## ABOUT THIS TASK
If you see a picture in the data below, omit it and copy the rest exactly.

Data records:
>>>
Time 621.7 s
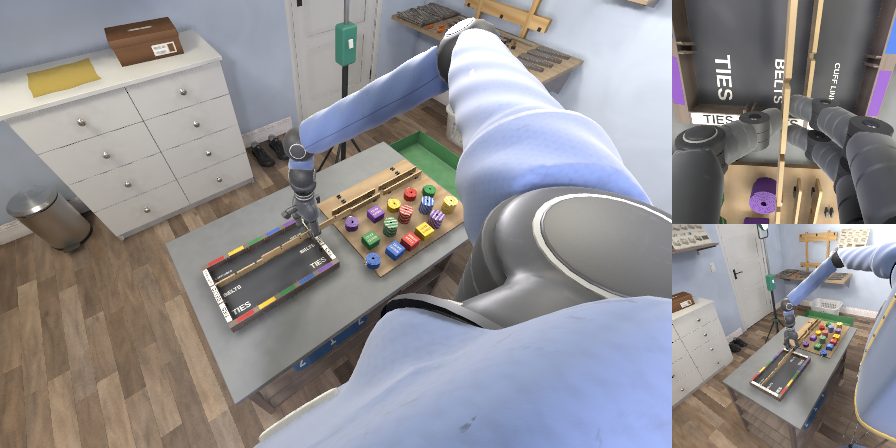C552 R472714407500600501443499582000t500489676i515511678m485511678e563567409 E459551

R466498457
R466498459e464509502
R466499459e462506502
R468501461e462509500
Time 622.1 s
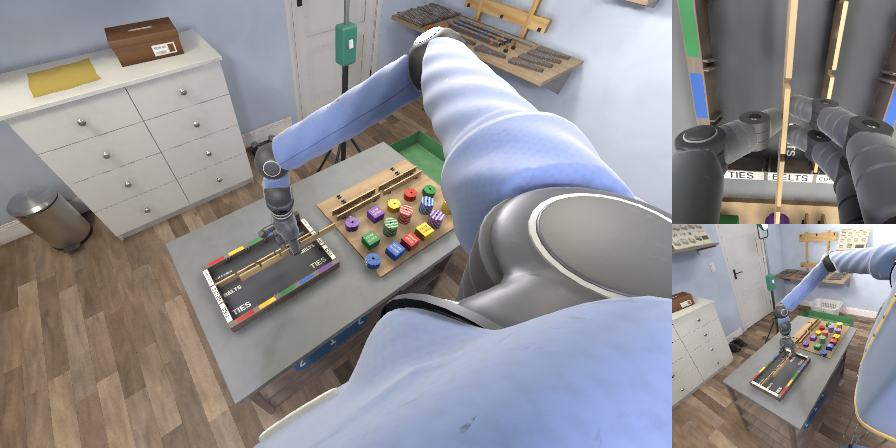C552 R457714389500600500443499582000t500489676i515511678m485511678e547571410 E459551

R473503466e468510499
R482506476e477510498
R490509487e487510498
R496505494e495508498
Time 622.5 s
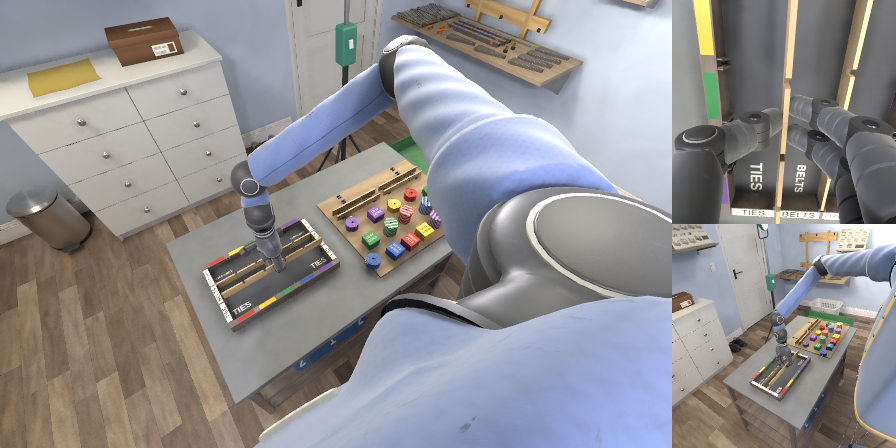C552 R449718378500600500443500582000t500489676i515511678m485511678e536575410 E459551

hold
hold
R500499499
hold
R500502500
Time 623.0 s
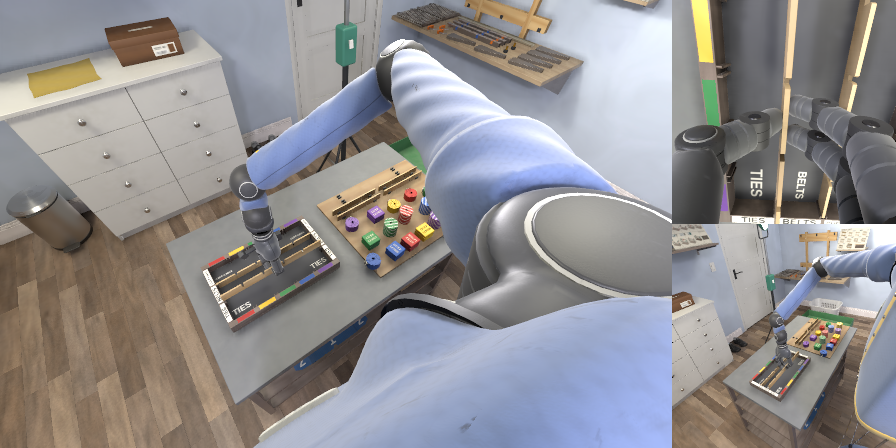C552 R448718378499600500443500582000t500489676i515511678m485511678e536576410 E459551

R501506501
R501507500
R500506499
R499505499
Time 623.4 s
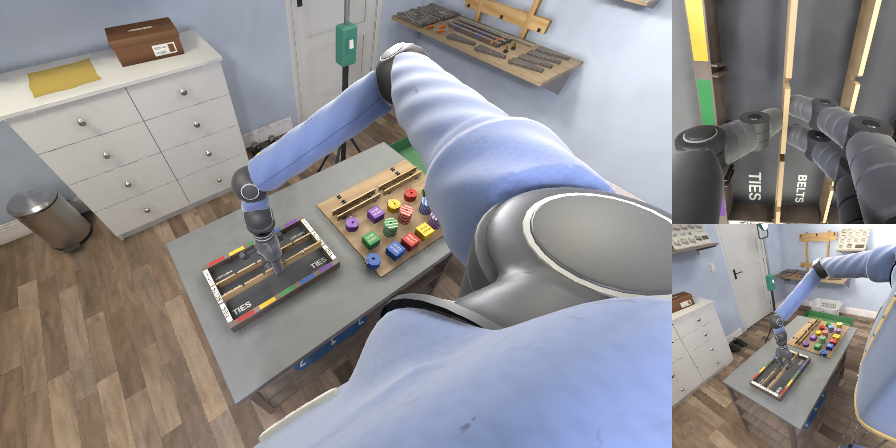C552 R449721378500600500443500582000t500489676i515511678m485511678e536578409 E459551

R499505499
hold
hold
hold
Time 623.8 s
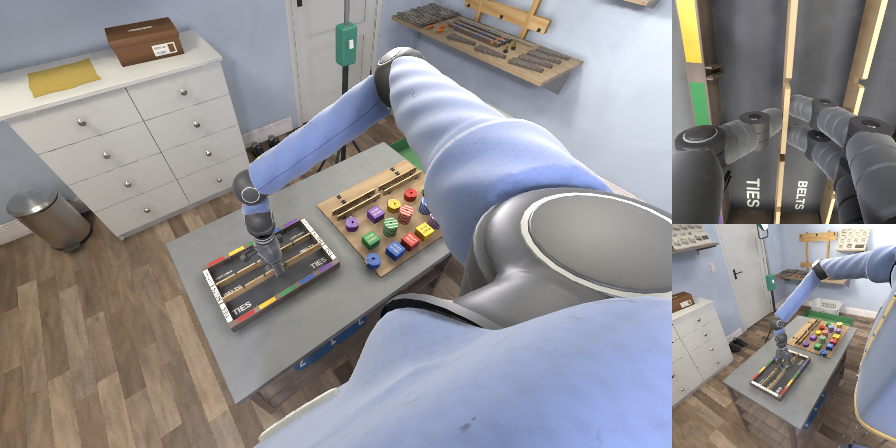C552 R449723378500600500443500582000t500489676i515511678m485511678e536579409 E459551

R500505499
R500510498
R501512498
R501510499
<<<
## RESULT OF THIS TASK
Time 621.7 s
C552 R472714407500600501443499582000t500489676i515511678m485511678e563567409 E459551

R466498457
R466498459e464509502
R466499459e462506502
R468501461e462509500
Time 622.1 s
C552 R457714389500600500443499582000t500489676i515511678m485511678e547571410 E459551

R473503466e468510499
R482506476e477510498
R490509487e487510498
R496505494e495508498
Time 622.5 s
C552 R449718378500600500443500582000t500489676i515511678m485511678e536575410 E459551

hold
hold
R500499499
hold
R500502500
Time 623.0 s
C552 R448718378499600500443500582000t500489676i515511678m485511678e536576410 E459551

R501506501
R501507500
R500506499
R499505499
Time 623.4 s
C552 R449721378500600500443500582000t500489676i515511678m485511678e536578409 E459551

R499505499
hold
hold
hold
Time 623.8 s
C552 R449723378500600500443500582000t500489676i515511678m485511678e536579409 E459551

R500505499
R500510498
R501512498
R501510499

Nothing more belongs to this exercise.